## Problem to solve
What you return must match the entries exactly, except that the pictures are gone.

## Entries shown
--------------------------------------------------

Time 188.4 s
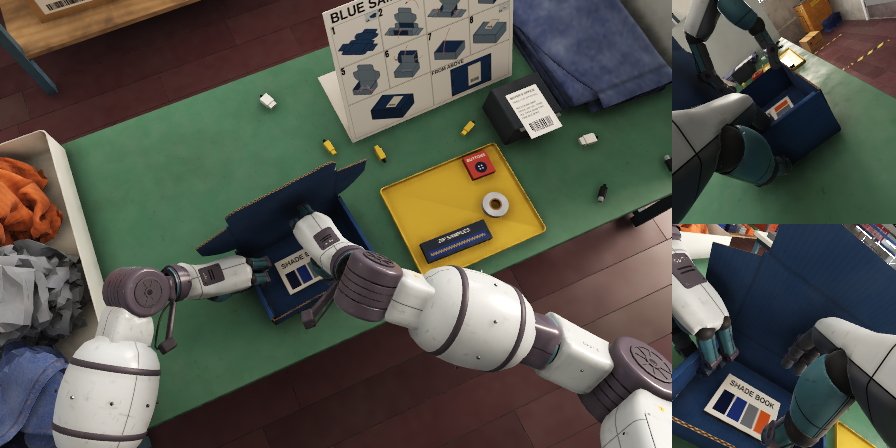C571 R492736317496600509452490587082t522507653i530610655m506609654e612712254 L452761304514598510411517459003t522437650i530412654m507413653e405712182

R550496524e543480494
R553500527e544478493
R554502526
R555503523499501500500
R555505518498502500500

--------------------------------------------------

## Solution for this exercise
Time 188.4 s
C571 R492736317496600509452490587082t522507653i530610655m506609654e612712254 L452761304514598510411517459003t522437650i530412654m507413653e405712182

R550496524e543480494
R553500527e544478493
R554502526
R555503523499501500500
R555505518498502500500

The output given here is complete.